Wednesday, August 11, 2010

Our Family

I've been reading some friends' blogs about their times at BlogHer2010. I wish I could say "I wish I had gone to NYC and BlogHer", but I don't need to go. Not yet. I'm not a big blogger - I don't have time. I don't have time to write, I don't have time to read, I don't have time to even formulate complete sentences usually. I get inspirations, ideas, thoughts that grab me, but by the time my babies are in bed and my chores are finished, I'm so tired I am incoherent.

It is getting easier. My boys are sleeping more through the night, except for John's night-terrors. I've been going into him at 2:30 am and 5:30 am almost every night for about 3 weeks now. I lay down with him, hold him and his soccer ball, stroke his sweaty hair off of his forehead, and fall asleep. A while later, I hear Joseph crying (without the monitor - can you believe it?), climb out of John's little bed, and go to my baby baby. (John is my big boy baby, Joseph is my baby baby). Then I sleep with Joseph until he awakes, usually about 6:30 am. He starts to play with his binkie, talks, rolls around, looks at me, then scoots over or rolls over to me and touches my face. He is so fun to sleep with. It takes me a few minutes to awaken, since I had been awake a few times already during the night. But then we stay in bed until John awakens, playing, snuggling, smiling at each other, holding hands, playing "binkie hide and seek". When John awakens, he comes into bed with us, saying "Little Joey" as he gives Joey "the love". He loves Joey so hard!

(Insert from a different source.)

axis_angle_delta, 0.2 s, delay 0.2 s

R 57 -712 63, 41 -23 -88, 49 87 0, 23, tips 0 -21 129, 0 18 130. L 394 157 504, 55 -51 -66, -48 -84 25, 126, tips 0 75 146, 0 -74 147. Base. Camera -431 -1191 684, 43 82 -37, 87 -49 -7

Anyway, I digress. I started writing this post after reading about BlogHer2010, about the friends who are realizing that their actual and supportive friends are online, not in their same town. I started thinking about my own friends and family. I have been trying to create a family for a while now. I have a family, my parents, siblings and their spouses, nieces & nephews, aunts & uncles, cousins. But we are not close anymore. We have grown apart, our children have grown apart, and life is going on.

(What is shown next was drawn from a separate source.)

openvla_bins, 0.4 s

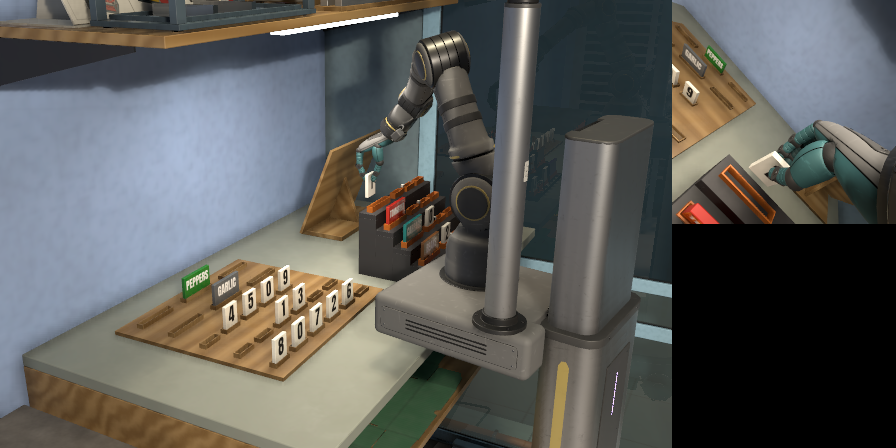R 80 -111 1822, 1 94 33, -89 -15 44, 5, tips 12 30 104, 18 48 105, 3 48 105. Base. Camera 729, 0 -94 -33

After feeling lonely for comeraderie, I started making family time with friends and their families. I started seeking out friends with children John's & Joseph's ages, so we could plan family outings with them. I am creating a new family for myself. I love my "family of origin", and always will, but I LIKE and LOVE my new family. I have friends from long ago, who have friends John's ages (Jenny & Ann), friends from our co-op (Kristen, Candace, Norma, Stacey, Kristina, Elise, Jovanka, Nancy), friends from our book club which no longer meets and no longer reads books but remain my best friends (Paula, Jane, Kendra, Jennifer, Alicia, MaryBeth, Nicole). I am, I say it again, creating my family. I hope to remain friends with these amazing women and their children & spouses for the rest of my life. I hope to make new friends at my boys' new schools, and include them in my family. I think it is important to create routines and rituals for my boys. Things they can remember and look forward to and predict. Family Time with our extended "family" is one thing I want to consistently plan and do. We need those connections, that support. I don't have it with fellow bloggers (yet???), but am creating it with my friends who know me better than my "family of origin" does. Is it weird? Yes, a bit. I thought I'd be super close to my siblings and we'd raise our children together. Not happening. We have nothing, really, in common. We have different values and wishes for our children. And, it's okay. I have matured enough (I hope) to recognize this and accept it. And to create a circle of friends my boys can turn to for fun, support, and love.

Our new family. Our chosen family. We love and like them. And it is good.